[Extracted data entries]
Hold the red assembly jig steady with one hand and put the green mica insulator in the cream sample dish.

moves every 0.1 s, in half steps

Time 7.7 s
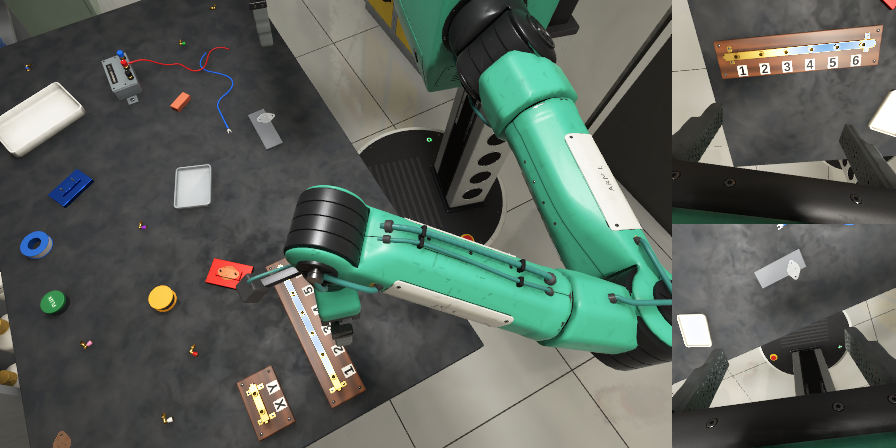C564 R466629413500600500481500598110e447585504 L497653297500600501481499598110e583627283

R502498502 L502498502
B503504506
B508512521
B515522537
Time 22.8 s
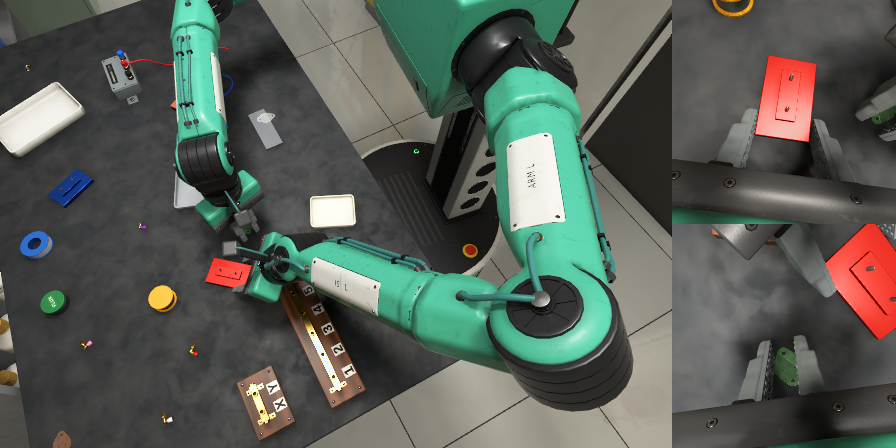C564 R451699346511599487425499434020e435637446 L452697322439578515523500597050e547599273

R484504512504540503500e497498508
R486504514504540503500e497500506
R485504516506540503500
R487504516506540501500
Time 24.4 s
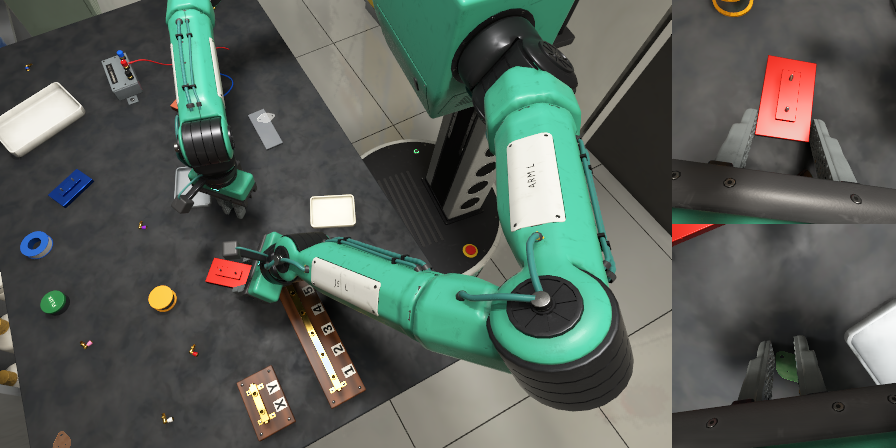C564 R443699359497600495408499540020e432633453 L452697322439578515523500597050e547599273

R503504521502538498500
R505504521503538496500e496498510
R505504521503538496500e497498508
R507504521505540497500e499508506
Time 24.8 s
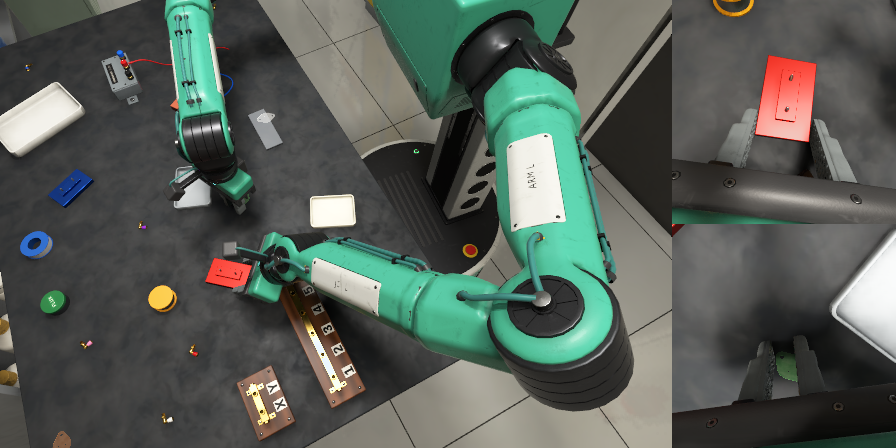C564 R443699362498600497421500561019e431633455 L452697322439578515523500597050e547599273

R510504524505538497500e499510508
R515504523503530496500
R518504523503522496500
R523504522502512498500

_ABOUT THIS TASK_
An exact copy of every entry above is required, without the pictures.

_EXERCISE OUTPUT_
Hold the red assembly jig steady with one hand and put the green mica insulator in the cream sample dish.

moves every 0.1 s, in half steps

Time 7.7 s
C564 R466629413500600500481500598110e447585504 L497653297500600501481499598110e583627283

R502498502 L502498502
B503504506
B508512521
B515522537
Time 22.8 s
C564 R451699346511599487425499434020e435637446 L452697322439578515523500597050e547599273

R484504512504540503500e497498508
R486504514504540503500e497500506
R485504516506540503500
R487504516506540501500
Time 24.4 s
C564 R443699359497600495408499540020e432633453 L452697322439578515523500597050e547599273

R503504521502538498500
R505504521503538496500e496498510
R505504521503538496500e497498508
R507504521505540497500e499508506
Time 24.8 s
C564 R443699362498600497421500561019e431633455 L452697322439578515523500597050e547599273

R510504524505538497500e499510508
R515504523503530496500
R518504523503522496500
R523504522502512498500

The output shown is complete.